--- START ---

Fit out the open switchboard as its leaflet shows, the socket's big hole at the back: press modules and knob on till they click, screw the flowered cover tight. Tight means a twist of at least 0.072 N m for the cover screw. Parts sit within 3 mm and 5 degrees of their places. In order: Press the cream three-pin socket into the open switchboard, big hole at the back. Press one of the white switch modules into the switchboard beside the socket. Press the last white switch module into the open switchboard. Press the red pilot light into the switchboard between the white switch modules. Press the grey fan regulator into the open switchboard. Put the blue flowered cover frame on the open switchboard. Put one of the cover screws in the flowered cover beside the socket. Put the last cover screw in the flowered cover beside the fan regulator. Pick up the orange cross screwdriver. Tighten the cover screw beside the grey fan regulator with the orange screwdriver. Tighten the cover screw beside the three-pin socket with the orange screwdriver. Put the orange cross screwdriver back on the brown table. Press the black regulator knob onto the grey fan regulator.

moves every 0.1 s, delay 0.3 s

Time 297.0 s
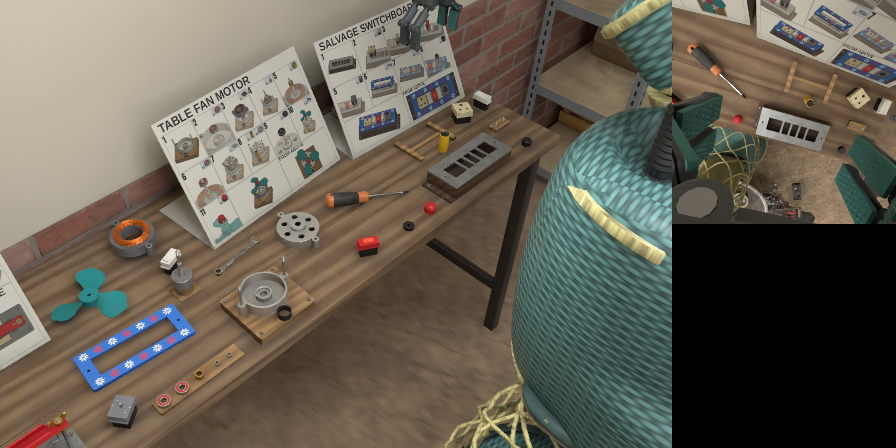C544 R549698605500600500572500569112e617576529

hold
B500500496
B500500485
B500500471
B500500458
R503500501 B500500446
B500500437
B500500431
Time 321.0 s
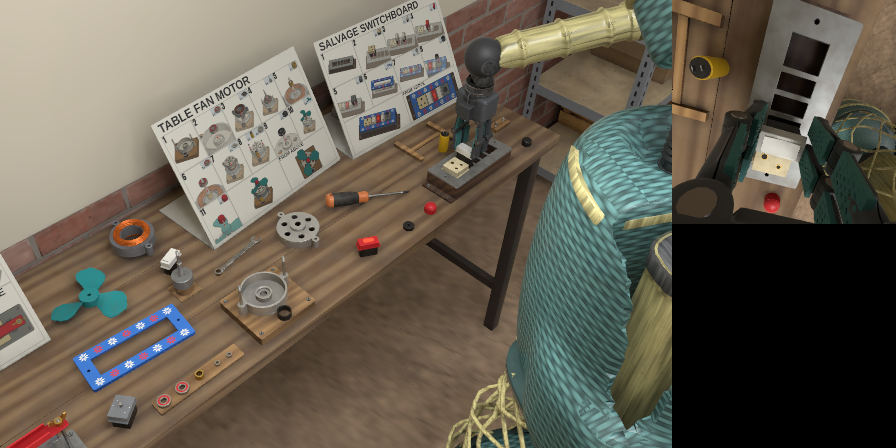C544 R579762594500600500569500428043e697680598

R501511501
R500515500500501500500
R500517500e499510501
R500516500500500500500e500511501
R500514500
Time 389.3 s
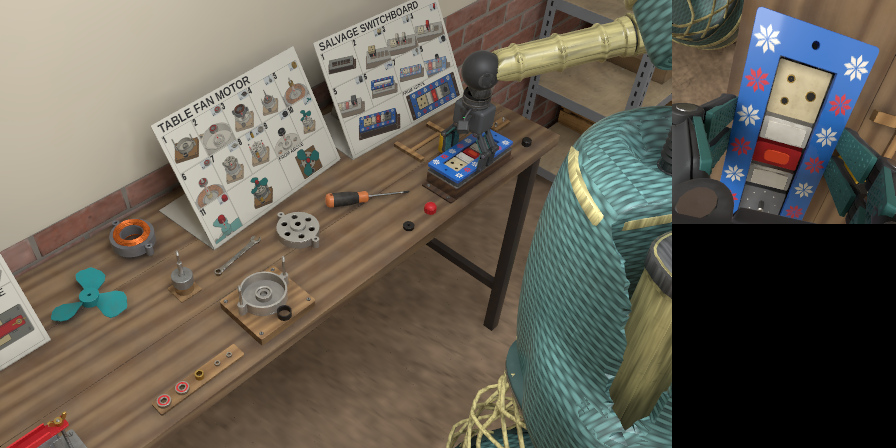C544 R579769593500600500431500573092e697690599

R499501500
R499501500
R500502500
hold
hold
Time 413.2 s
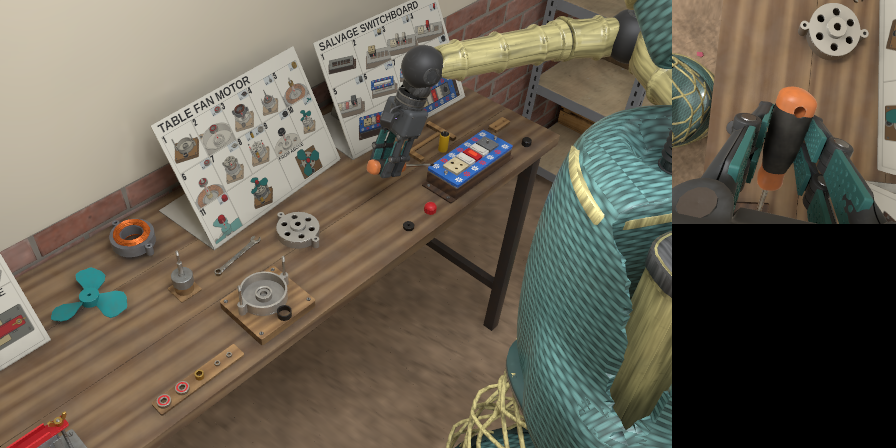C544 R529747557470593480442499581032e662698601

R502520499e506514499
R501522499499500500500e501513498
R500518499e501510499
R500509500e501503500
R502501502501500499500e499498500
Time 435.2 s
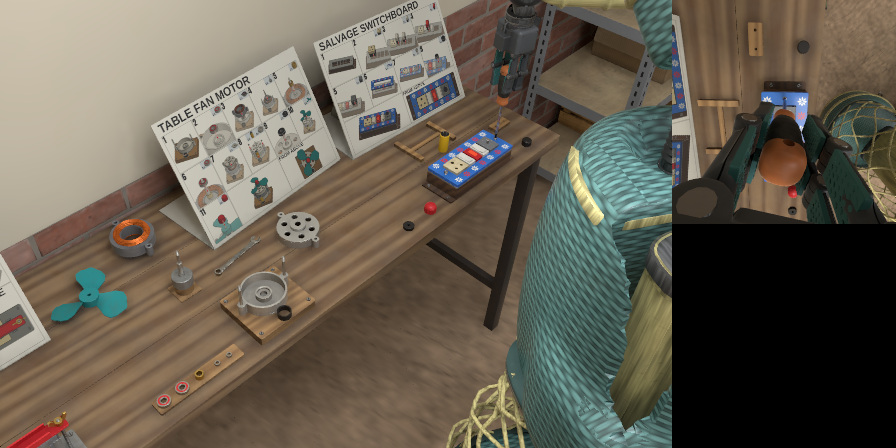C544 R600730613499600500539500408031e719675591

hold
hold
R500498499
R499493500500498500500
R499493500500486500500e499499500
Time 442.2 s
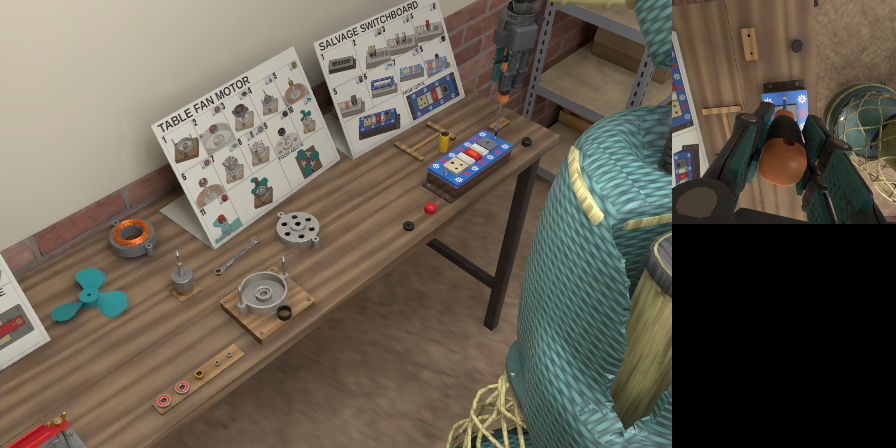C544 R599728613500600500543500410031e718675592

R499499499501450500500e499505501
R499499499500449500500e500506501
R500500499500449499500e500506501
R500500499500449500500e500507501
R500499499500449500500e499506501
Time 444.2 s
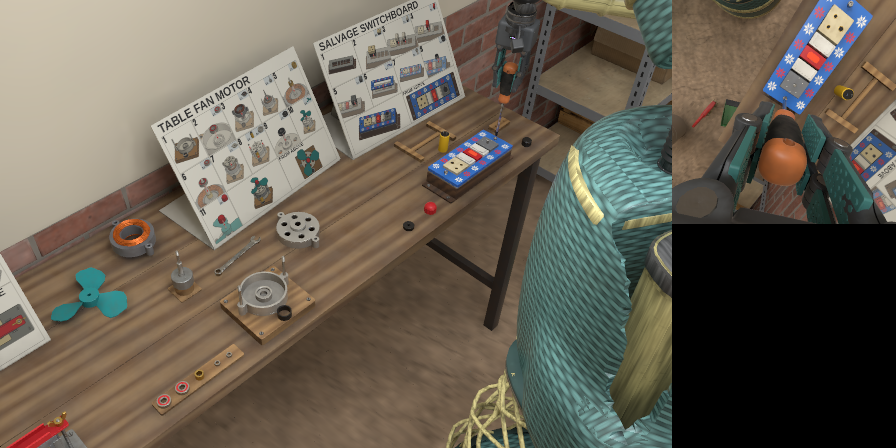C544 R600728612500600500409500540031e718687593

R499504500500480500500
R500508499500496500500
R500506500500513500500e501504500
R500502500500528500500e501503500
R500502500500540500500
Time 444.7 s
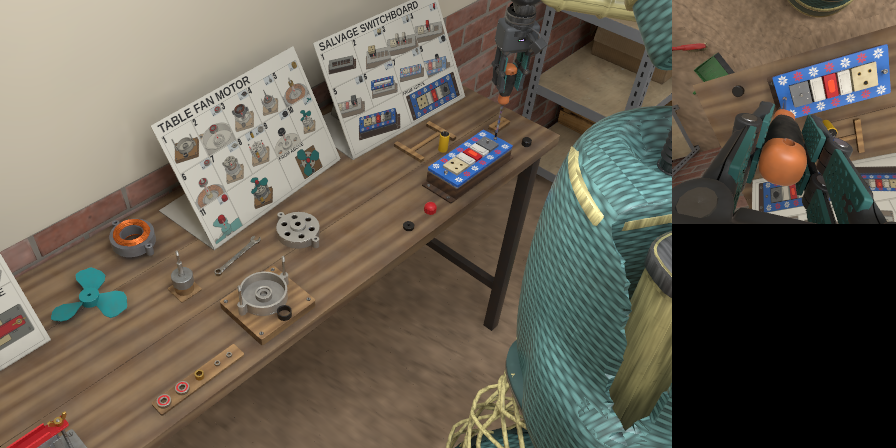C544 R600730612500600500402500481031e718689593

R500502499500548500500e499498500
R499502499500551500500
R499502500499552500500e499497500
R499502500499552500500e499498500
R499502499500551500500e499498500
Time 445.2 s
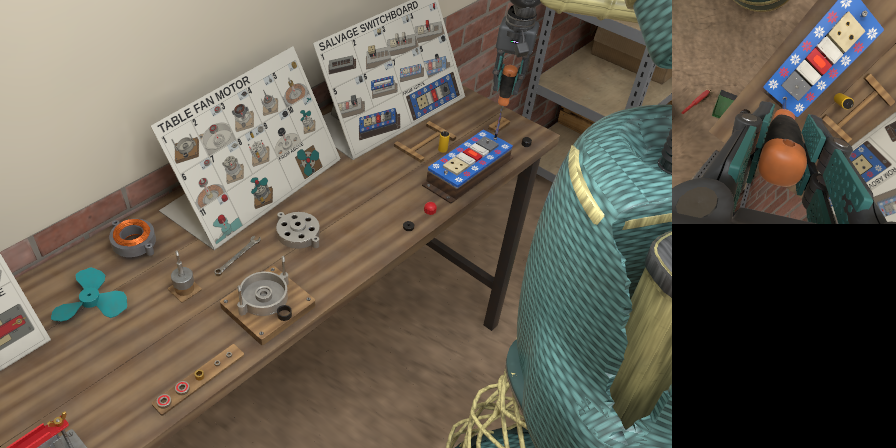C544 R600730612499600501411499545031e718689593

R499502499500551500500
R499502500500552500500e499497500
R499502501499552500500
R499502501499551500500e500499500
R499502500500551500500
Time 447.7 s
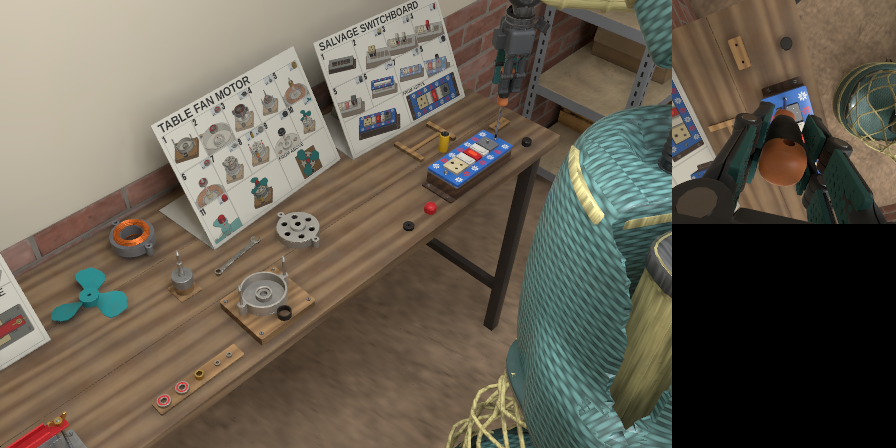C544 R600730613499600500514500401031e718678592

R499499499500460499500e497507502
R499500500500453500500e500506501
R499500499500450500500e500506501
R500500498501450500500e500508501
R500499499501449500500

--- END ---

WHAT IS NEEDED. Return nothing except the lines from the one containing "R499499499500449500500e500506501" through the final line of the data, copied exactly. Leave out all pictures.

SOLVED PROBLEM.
R499499499500449500500e500506501
R500500499500449499500e500506501
R500500499500449500500e500507501
R500499499500449500500e499506501
Time 444.2 s
C544 R600728612500600500409500540031e718687593

R499504500500480500500
R500508499500496500500
R500506500500513500500e501504500
R500502500500528500500e501503500
R500502500500540500500
Time 444.7 s
C544 R600730612500600500402500481031e718689593

R500502499500548500500e499498500
R499502499500551500500
R499502500499552500500e499497500
R499502500499552500500e499498500
R499502499500551500500e499498500
Time 445.2 s
C544 R600730612499600501411499545031e718689593

R499502499500551500500
R499502500500552500500e499497500
R499502501499552500500
R499502501499551500500e500499500
R499502500500551500500
Time 447.7 s
C544 R600730613499600500514500401031e718678592

R499499499500460499500e497507502
R499500500500453500500e500506501
R499500499500450500500e500506501
R500500498501450500500e500508501
R500499499501449500500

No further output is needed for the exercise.